It's Friday the 13th once again. For many reasons, people feel this is a day of bad luck. Not so for me, 13 is my lucky number. Over the years, I've won prizes and money with this number. Heck, I own a black cat! And if that isn't enough, 2015 has triple the trouble as Friday the 13th happens again in March and a third time in November! Can we say, over kill?
The fear of Friday the 13th is called paraskavedekatriaphobia, a word derived from the concatenation of the Greek words Paraskeví (Παρασκευή) (meaning Friday), and dekatreís (δεκατρείς) (meaning thirteen), attached to phobía (φοβία) (meaning fear). The term is a specialized form of triskaidekaphobia, a simple phobia (fear) of the number thirteen appearing in any case.
Both the number thirteen and Friday have been considered unlucky:
In numerology , the number twelve is considered the number of completeness, as reflected in the twelve months of the year, twelve recognized signs of the zodiac, the twelve tribes of Israel, the twelve Apostles of Jesus, etc., whereas the number thirteen was considered irregular, transgressing this completeness. There is also a superstition, thought by some to derive from the Last Supper, that having thirteen people seated at a table will result in the death of one of the diners.
Friday, as the day on which Jesus Christ was crucified, has been viewed both positively and negatively among Christians.

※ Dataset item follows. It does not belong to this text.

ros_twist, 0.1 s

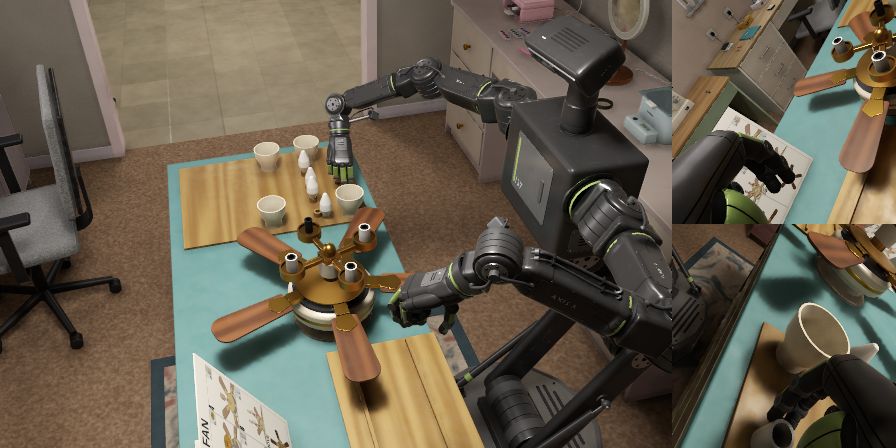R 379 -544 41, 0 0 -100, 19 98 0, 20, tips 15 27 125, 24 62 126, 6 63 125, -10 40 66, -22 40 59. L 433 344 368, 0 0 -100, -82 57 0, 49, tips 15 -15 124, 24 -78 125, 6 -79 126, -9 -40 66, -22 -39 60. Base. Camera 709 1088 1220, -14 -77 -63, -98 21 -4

The actual day of Crucifixion was the 14th day of Nisan in the Hebrew Lunar calendar which does not correspond to "Friday" in the solar calendar of Rome. The 15th day of Nissan (beginning at Sundown) is celebration of Passover.
In the 20th century, only did the superstition receive greater audience, as
Friday the 13th doesn't even merit a mention in E. Cobham Brewer's voluminous 1898 edition of the Dictionary of Phrase and Fable, though one does find entries for "Friday, an Unlucky Day" and "Thirteen Unlucky." When the date of ill fate finally does make an appearance in later editions of the text, it is without extravagant claims as to the superstition's historicity or longevity. Though the superstition developed relatively recently, much older origins are often claimed for it, most notably in the novel, The Da Vinci Code (and later the film), which traced the belief to the arrest of the Knights Templar on Friday October 13, 1307.
There is even said by a doctor that 21 million Americans have a fear of Friday the 13th in this day and age. It has been proven that the number of hospital admissions due to vehicular accidents was significantly higher than on "normal" Fridays. Does it keep most of them from venturing out to work and more? No. Though I wouldn't be surprised if they carry a rabbit's foot in their purse or pocket, or something that they believe is lucky for them.
What plans are you making to do today for the 13th--stay home safe and sound or go out as usual? Do you believe in the 13th being a unlucky day or not? Thirteen is just a number--right?